In the second half of 1 Corinthians, Paul makes a bold proclamation about this church, "There must, indeed, be factions among you, so that the approved among you may be recognized." (11:19) In a book filled with correction, it is a good consolation to know some in Corinth who were approved by God! That means they tolerated neither the sins happening in the church nor the doctrinal errors being espoused by some. These "approved" Christians didn't divide about which teacher was best; they divided in a way God approved of.
In fact, Jesus prophesied that the gospel would cause a similar kind of division, "Do you think that I came here to bring peace on the earth? No, I tell you, but rather division. From now on, five in one household will be divided: three against two, and two against three." (Luke 12:51-52) This means that the gospel fundamentally changes families. Some will believe, others will not, and that will cause division. Regardless, nothing, not even earthly family, is more fundamentally important than staying true to Jesus Christ. And God's people may undergo even the rejection of their closest kin as they stay faithful to Jesus Christ.
What counts as a justifiable division in the church?
While it's fresh on our memory, let's look again at 1 Corinthians 1:10, "Now I urge you, brothers and sisters, in the name of our Lord Jesus Christ, that all of you agree in what you say, that there be no divisions among you, and that you be united with the same understanding and the same conviction."
To remedy the church's needless divisions about teachers, Paul teaches that the church must unite in three ways: 1) "what you say", 2) having "the same understanding", and 3) having "the same conviction".
We have an example of the first kind of division in 1 Corinthians 15:12, "Now if Christ is proclaimed as raised from the dead, how can some of you say, 'There is no resurrection of the dead'?"
If you read ahead in that chapter, you will see that Paul doesn't go on to say, "That's fine as long as you don't get too divisive about the way you say it." Nor does he say to those on the other side, "You who believe in the resurrection should accept these people, regardless of their view of the resurrection."
In fact, he says that those who deny the resurrection are completely wrong and that they are undermining the entire Christian faith. Some might say Paul is downright narrow-minded when it comes to the resurrection. But that's because, well, so is God.
The second kind of unity is based on a shared understanding. The word for "understanding" is the Greek word that means "mind". What is the mutual "mind" that we must share?
Paul states that in 1 Corinthians 2:16, "For who has known the Lord’s mind, that he may instruct him? But we have the mind of Christ." Through the Spirit and the word of God, we have access to the truth that comes to us directly from the mind of God. About his own writings, Paul says, "We also speak these things, not in words taught by human wisdom, but in those taught by the Spirit, explaining spiritual things to spiritual people."
So the entire church can have unity of understanding by submitting to the Spirit's leading in the Bible.
The third kind of unity the Corinthians need to have is a unity of shared "conviction". This is the Greek word "gnṓmē" which occurs two other times in the book (7:25 and 7:40) and is translated "opinion" there.
The word "opinion" is misleading because many will think Paul is referring to his own private musings. In reality, the word is being used here more like a courtroom opinion that a judge issues in deciding a case. I appreciate how the ESV translates this word more directly as "judgment". In both 7:25 and 7:40, Paul is giving a God-given judgment about how betrothed couples and widows should respond to their unique situations.
When Paul says that the church should have the same "conviction" or "judgment", he's saying there should be unity about what kind of behavior is good and what is not. There is a serious lack of good judgment at Corinth. Immorality, lawsuits, prostitution, and paganism are being sanctioned by many in the church because of a lack of sound judgment.
If you put it all together, Paul is saying that the church (then and now) must have 1) an unequivocal stance on the doctrines that comprise the gospel, it must 2) agree to submit to the Bible, and it must 3) stand firm against sin and for obedience to God.

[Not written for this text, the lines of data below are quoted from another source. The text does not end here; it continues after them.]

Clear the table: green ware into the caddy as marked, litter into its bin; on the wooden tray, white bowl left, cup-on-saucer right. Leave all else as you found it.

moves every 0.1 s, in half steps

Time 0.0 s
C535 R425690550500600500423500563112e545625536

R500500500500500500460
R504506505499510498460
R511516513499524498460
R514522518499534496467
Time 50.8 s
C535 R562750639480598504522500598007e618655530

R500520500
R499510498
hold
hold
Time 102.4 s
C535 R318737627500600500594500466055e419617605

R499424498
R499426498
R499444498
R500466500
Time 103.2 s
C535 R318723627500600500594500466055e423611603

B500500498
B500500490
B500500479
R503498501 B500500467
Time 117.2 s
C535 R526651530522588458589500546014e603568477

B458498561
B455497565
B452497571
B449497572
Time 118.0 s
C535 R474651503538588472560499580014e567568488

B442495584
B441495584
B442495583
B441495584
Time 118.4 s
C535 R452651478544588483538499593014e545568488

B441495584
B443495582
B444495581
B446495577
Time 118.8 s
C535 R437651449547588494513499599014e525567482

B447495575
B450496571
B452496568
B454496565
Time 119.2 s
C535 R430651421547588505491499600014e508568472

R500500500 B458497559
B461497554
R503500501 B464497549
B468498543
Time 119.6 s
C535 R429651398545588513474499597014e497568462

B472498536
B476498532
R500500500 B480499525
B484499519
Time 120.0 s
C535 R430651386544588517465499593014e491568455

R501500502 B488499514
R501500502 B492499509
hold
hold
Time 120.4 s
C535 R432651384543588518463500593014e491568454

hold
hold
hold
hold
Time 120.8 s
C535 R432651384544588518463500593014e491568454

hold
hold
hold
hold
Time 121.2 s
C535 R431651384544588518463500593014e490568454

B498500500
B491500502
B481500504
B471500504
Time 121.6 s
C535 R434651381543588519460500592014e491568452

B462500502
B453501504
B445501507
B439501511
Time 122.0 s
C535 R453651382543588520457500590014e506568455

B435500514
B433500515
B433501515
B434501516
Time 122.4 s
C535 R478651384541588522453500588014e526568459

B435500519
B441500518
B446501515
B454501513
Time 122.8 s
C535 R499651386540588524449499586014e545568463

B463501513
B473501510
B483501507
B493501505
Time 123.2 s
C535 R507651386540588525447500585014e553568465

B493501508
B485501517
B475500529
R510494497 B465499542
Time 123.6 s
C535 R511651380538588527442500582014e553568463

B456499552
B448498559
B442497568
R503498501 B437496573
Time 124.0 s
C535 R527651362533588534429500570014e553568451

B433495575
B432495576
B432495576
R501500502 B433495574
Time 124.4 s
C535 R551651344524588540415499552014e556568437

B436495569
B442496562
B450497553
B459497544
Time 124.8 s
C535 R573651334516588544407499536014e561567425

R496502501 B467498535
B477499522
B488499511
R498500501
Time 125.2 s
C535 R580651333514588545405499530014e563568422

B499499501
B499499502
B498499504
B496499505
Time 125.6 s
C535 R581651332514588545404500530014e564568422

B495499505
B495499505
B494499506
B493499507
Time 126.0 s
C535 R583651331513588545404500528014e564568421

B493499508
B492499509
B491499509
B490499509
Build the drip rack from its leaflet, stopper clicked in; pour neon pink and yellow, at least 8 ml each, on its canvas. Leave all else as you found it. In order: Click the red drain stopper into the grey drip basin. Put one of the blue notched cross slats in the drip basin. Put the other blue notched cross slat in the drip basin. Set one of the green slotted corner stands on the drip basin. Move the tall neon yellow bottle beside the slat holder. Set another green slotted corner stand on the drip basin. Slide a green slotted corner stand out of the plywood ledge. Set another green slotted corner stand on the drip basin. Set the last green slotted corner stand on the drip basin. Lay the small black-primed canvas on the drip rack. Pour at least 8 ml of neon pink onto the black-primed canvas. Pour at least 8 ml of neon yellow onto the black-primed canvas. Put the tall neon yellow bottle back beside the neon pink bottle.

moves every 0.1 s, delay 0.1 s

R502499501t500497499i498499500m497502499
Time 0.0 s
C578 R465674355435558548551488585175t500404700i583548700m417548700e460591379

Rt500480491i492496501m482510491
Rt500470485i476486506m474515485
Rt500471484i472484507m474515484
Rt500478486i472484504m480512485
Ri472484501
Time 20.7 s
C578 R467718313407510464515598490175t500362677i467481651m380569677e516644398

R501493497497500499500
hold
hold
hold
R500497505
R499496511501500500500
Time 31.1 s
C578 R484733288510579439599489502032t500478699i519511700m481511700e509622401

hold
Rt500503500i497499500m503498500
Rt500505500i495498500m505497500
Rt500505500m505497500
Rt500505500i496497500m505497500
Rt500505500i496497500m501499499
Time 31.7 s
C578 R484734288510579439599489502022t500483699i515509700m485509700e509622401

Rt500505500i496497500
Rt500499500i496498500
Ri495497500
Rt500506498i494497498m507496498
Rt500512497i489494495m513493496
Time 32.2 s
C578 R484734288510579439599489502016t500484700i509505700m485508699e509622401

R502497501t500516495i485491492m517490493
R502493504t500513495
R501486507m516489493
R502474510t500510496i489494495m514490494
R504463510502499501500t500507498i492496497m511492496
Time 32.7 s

For Christians, these categories address issues that are legitimate reasons for division within the church.
Now, this teaching is very helpful to us because some Christians may be fearful of being too divisive while others may be overzealous in their willingness to divide fellowship.
If you err on the side of being too divisive, recognize that not all doctrines are equally important. Of course, everything the Bible says is important. But someone can be saved without understanding the correct mode of baptism; they can't be saved without knowing that Jesus died for our sins. So if you are divisive beyond what Scripture tells you to divide over, you create more problems than you solve. Don't place all doctrine on the same level of importance. There are many noble hills for a Christian to die on. Commit your ways to the Lord and let Him direct your boldness to the doctrines that matter most.
If you err on the side of timidity, understand that standing up for these core truths of the gospel could lead a false-professing Christian to true faith in Christ. Your boldness could expose an error that prevented someone from knowing God. There is nothing more loving than patiently exposing an error so that someone can truly know God.